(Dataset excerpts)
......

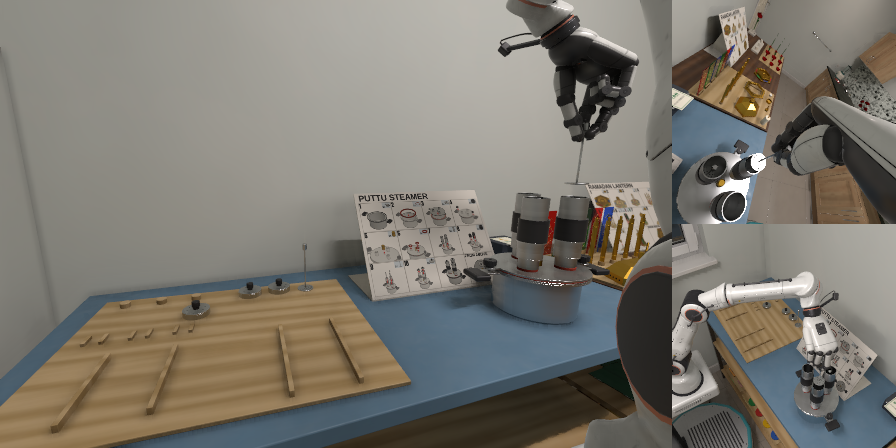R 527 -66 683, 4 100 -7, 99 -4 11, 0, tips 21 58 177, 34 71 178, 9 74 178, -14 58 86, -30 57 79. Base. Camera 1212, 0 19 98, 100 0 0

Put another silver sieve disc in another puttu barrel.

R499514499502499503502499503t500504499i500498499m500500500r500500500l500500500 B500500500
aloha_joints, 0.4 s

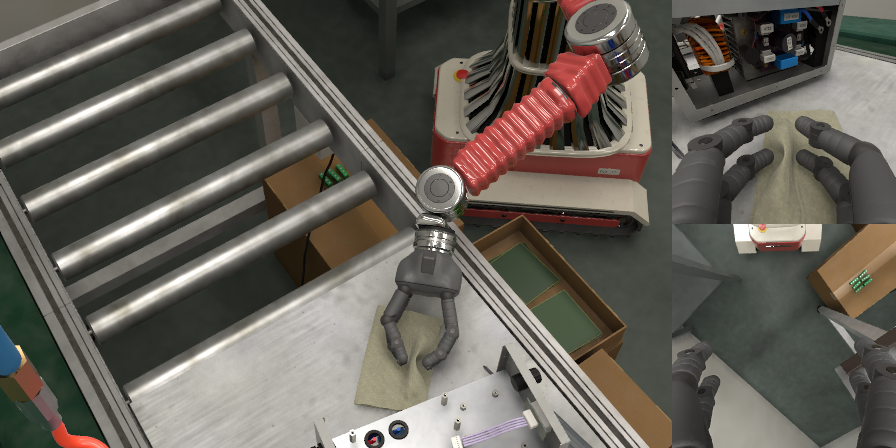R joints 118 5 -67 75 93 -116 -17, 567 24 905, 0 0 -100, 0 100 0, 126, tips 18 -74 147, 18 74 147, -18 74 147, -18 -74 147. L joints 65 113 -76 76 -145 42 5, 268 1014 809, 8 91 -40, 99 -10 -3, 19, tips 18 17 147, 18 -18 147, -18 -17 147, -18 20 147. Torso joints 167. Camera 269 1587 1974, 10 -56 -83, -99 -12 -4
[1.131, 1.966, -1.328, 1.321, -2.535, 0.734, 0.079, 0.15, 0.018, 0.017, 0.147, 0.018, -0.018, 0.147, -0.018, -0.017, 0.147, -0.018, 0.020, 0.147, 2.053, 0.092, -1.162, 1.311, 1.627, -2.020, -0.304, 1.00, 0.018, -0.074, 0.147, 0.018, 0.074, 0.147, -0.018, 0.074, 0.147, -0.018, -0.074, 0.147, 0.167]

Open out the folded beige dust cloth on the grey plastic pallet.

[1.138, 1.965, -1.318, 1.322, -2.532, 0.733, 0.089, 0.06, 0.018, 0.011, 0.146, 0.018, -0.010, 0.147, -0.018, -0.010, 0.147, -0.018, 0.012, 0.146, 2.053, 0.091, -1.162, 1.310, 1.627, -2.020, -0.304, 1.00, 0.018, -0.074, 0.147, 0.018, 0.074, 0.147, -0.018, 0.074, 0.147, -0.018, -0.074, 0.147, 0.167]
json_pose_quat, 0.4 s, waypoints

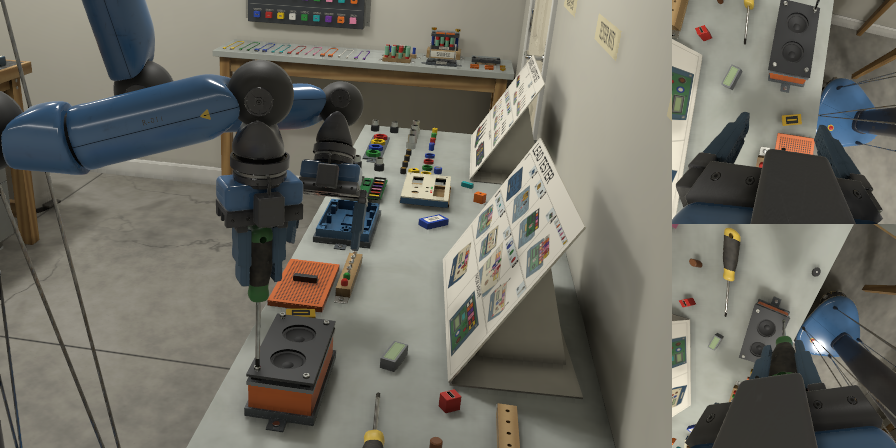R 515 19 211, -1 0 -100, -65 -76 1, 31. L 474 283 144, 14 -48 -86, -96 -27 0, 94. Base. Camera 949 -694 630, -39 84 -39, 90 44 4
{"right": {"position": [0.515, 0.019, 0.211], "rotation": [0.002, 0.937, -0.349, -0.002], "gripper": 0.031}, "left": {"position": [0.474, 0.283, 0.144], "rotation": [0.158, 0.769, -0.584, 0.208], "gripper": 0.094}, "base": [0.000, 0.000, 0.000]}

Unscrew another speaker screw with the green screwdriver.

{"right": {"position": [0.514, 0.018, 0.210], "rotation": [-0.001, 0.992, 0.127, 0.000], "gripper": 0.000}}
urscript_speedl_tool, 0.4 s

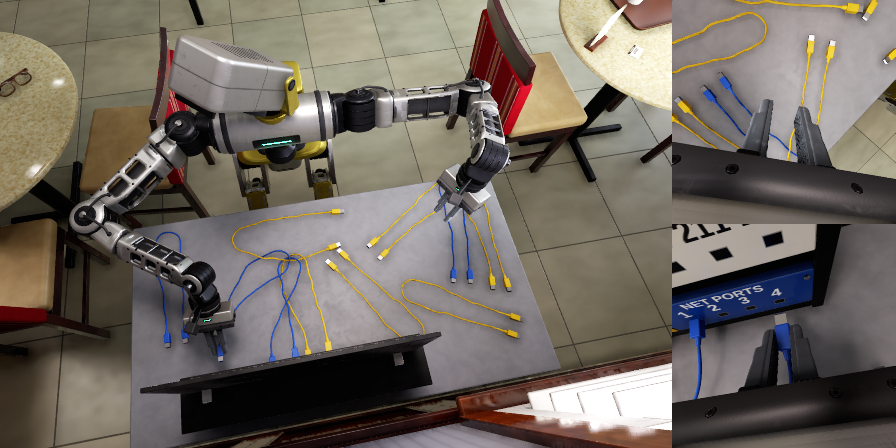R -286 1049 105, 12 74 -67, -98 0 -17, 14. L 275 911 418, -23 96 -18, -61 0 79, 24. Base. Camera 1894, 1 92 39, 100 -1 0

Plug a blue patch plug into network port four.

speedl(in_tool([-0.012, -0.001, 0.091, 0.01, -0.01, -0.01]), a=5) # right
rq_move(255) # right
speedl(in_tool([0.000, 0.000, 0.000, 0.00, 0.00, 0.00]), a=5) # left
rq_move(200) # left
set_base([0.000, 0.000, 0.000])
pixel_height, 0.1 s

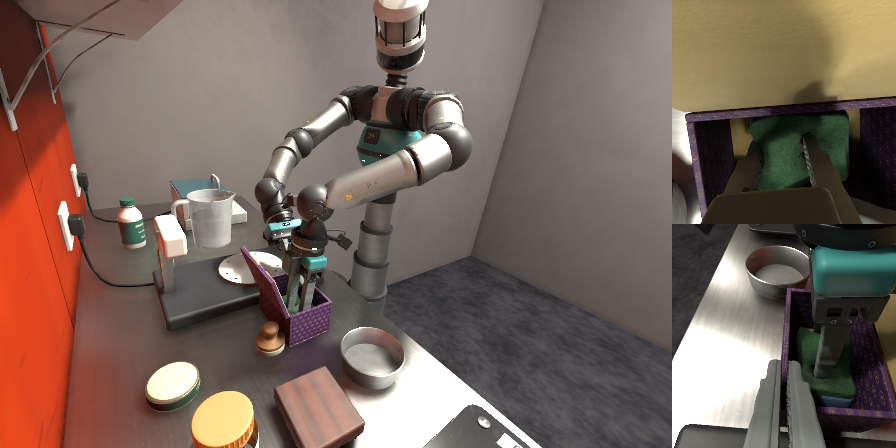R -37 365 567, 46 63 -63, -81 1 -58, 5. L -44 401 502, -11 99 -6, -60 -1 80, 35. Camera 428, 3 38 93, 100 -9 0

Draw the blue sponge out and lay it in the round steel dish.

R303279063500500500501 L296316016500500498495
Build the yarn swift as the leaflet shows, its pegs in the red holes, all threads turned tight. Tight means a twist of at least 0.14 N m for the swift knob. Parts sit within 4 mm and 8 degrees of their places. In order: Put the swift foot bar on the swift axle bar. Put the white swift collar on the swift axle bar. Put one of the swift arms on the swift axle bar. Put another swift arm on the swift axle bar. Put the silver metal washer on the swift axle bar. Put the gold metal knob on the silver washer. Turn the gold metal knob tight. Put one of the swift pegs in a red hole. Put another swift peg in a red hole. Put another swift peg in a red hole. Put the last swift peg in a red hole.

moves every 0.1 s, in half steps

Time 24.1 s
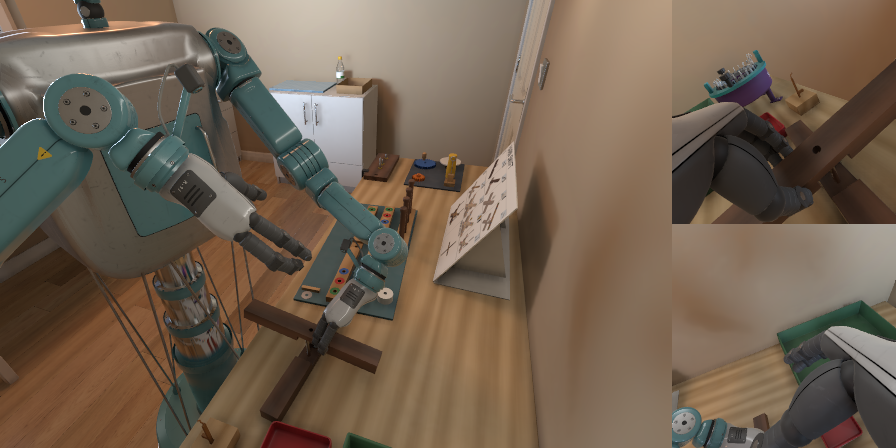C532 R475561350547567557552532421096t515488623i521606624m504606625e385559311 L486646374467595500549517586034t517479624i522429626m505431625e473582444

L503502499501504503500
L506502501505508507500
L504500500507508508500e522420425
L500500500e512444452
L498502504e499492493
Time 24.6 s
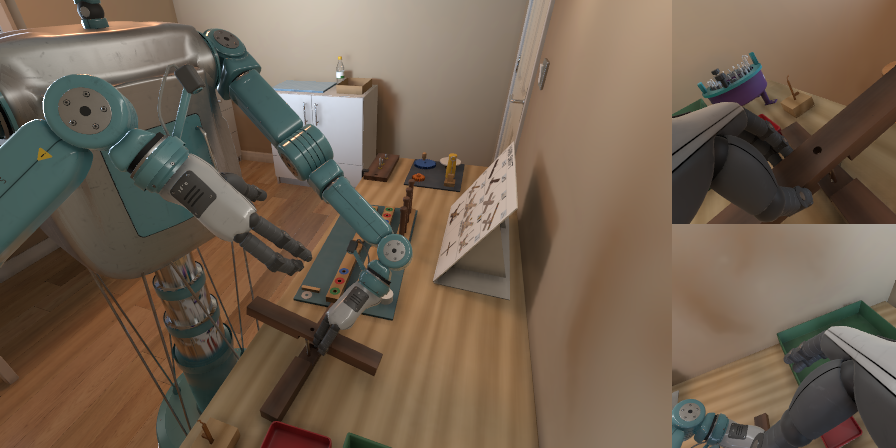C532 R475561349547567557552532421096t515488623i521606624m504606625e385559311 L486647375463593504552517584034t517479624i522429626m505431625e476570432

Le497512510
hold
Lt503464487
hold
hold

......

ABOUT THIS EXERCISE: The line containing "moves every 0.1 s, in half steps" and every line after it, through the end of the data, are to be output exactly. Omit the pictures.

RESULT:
moves every 0.1 s, in half steps

Time 24.1 s
C532 R475561350547567557552532421096t515488623i521606624m504606625e385559311 L486646374467595500549517586034t517479624i522429626m505431625e473582444

L503502499501504503500
L506502501505508507500
L504500500507508508500e522420425
L500500500e512444452
L498502504e499492493
Time 24.6 s
C532 R475561349547567557552532421096t515488623i521606624m504606625e385559311 L486647375463593504552517584034t517479624i522429626m505431625e476570432

Le497512510
hold
Lt503464487
hold
hold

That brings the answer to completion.